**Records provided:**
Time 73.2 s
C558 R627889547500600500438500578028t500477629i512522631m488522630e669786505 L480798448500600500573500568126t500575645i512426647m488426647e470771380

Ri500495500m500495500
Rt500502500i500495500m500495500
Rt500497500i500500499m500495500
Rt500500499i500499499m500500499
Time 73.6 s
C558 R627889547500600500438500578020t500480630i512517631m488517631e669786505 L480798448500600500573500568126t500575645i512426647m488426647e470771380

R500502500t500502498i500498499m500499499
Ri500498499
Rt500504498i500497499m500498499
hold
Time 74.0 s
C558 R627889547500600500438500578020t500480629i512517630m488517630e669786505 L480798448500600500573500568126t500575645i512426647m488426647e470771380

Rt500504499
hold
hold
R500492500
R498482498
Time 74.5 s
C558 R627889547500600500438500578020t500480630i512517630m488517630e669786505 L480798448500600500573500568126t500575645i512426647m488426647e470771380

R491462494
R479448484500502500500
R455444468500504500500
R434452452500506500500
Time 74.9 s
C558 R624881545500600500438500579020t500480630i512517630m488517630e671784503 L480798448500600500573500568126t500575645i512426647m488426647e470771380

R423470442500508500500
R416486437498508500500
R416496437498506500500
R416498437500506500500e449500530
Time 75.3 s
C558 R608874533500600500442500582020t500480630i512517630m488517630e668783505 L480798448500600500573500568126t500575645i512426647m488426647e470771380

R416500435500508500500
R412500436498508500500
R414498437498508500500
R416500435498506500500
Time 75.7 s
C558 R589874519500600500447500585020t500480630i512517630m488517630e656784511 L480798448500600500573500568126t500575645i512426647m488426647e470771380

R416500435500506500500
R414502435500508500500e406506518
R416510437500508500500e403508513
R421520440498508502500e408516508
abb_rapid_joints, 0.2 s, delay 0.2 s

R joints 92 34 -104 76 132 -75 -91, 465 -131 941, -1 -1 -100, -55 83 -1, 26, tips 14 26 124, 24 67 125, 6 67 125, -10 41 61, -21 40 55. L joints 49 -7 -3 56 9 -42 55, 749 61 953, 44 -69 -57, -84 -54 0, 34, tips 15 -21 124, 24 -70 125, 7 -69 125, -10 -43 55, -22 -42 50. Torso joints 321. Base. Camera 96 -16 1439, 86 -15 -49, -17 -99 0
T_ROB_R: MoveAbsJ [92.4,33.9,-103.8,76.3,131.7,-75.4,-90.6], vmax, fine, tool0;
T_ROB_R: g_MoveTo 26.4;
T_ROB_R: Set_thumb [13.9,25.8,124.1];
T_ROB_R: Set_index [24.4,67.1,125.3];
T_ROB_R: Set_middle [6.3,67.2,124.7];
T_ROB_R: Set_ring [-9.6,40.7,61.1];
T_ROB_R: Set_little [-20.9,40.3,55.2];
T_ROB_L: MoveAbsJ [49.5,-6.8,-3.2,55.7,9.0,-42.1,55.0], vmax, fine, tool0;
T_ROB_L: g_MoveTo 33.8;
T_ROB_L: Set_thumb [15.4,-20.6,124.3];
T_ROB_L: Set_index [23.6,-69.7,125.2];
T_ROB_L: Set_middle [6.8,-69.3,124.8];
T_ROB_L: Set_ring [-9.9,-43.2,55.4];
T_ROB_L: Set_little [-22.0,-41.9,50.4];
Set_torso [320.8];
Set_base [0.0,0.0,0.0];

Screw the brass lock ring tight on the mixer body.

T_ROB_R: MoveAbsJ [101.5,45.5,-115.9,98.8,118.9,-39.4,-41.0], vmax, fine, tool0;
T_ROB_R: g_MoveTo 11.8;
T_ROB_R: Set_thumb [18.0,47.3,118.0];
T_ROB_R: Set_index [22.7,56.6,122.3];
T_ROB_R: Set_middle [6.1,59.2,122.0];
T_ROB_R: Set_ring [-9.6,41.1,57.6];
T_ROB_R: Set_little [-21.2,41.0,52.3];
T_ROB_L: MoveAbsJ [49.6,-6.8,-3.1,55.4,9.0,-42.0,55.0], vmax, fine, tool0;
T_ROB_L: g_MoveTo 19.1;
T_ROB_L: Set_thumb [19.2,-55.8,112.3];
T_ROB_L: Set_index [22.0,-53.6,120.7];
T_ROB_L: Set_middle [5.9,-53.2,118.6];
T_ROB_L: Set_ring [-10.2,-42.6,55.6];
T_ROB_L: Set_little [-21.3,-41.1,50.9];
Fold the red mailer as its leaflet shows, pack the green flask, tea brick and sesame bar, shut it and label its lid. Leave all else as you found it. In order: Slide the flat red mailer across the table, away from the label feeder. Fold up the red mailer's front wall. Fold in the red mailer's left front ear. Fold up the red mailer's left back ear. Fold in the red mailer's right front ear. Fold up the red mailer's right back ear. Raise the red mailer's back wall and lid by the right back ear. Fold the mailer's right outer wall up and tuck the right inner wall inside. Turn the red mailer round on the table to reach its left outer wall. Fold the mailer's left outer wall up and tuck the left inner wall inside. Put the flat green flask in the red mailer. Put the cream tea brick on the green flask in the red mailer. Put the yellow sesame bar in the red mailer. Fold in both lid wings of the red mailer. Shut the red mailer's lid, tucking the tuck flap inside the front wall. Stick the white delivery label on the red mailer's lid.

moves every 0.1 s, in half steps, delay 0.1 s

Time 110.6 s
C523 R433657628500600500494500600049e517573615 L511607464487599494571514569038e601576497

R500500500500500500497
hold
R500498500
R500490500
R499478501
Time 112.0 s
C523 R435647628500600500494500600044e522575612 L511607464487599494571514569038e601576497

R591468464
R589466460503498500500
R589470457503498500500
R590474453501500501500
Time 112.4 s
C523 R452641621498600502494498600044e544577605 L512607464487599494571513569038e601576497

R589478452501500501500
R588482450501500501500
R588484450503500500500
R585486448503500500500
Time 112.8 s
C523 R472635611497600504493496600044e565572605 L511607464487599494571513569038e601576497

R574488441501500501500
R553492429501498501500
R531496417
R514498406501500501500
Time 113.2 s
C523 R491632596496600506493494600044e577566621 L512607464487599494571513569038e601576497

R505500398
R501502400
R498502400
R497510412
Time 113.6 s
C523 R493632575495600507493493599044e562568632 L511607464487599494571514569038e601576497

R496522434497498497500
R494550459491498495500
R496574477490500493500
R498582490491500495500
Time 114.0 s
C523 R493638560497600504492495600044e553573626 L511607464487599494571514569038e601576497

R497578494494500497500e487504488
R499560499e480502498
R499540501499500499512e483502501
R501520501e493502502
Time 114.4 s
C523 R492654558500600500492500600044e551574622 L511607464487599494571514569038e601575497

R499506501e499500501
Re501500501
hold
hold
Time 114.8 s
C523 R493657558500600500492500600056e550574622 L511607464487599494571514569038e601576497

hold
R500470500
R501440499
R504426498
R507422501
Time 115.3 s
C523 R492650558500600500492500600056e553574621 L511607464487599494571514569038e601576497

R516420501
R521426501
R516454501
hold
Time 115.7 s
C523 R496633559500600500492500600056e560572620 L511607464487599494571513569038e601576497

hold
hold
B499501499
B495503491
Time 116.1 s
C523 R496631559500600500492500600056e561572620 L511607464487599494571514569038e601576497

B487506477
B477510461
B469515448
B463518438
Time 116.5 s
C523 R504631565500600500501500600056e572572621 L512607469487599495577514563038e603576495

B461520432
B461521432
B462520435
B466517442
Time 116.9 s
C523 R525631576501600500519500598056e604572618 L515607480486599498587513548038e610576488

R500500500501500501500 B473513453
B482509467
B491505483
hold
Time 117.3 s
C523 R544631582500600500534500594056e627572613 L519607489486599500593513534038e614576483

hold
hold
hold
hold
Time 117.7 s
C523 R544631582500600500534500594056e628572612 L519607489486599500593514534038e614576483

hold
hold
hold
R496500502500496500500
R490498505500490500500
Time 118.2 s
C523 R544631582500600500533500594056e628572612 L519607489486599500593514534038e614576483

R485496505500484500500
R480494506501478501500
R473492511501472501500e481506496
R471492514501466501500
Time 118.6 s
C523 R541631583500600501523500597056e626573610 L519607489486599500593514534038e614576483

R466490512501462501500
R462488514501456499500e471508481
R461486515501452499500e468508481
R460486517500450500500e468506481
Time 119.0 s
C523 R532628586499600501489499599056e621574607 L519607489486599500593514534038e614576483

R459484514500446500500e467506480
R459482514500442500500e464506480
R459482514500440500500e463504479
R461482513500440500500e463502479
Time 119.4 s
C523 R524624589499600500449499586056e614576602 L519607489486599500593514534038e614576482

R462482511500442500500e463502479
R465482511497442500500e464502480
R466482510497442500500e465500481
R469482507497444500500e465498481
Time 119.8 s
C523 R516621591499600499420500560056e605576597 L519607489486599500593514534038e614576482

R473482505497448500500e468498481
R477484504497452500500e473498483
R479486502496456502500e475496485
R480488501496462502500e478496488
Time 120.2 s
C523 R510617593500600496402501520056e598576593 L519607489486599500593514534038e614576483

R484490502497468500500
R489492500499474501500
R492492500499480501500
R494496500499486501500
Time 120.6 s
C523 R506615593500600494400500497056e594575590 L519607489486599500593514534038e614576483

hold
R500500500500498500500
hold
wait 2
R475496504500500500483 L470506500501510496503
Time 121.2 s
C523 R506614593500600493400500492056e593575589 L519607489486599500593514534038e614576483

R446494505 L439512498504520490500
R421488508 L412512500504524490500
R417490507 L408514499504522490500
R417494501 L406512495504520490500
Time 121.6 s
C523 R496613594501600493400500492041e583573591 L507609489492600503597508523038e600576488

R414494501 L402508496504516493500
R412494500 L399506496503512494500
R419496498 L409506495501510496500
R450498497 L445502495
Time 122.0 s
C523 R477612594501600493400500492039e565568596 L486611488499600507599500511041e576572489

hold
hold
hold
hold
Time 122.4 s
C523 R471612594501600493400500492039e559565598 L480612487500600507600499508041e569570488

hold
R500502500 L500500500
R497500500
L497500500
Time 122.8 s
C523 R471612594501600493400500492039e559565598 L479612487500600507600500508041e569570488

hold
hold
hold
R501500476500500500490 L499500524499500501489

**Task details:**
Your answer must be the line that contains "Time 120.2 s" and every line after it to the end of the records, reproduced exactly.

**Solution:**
Time 120.2 s
C523 R510617593500600496402501520056e598576593 L519607489486599500593514534038e614576483

R484490502497468500500
R489492500499474501500
R492492500499480501500
R494496500499486501500
Time 120.6 s
C523 R506615593500600494400500497056e594575590 L519607489486599500593514534038e614576483

hold
R500500500500498500500
hold
wait 2
R475496504500500500483 L470506500501510496503
Time 121.2 s
C523 R506614593500600493400500492056e593575589 L519607489486599500593514534038e614576483

R446494505 L439512498504520490500
R421488508 L412512500504524490500
R417490507 L408514499504522490500
R417494501 L406512495504520490500
Time 121.6 s
C523 R496613594501600493400500492041e583573591 L507609489492600503597508523038e600576488

R414494501 L402508496504516493500
R412494500 L399506496503512494500
R419496498 L409506495501510496500
R450498497 L445502495
Time 122.0 s
C523 R477612594501600493400500492039e565568596 L486611488499600507599500511041e576572489

hold
hold
hold
hold
Time 122.4 s
C523 R471612594501600493400500492039e559565598 L480612487500600507600499508041e569570488

hold
R500502500 L500500500
R497500500
L497500500
Time 122.8 s
C523 R471612594501600493400500492039e559565598 L479612487500600507600500508041e569570488

hold
hold
hold
R501500476500500500490 L499500524499500501489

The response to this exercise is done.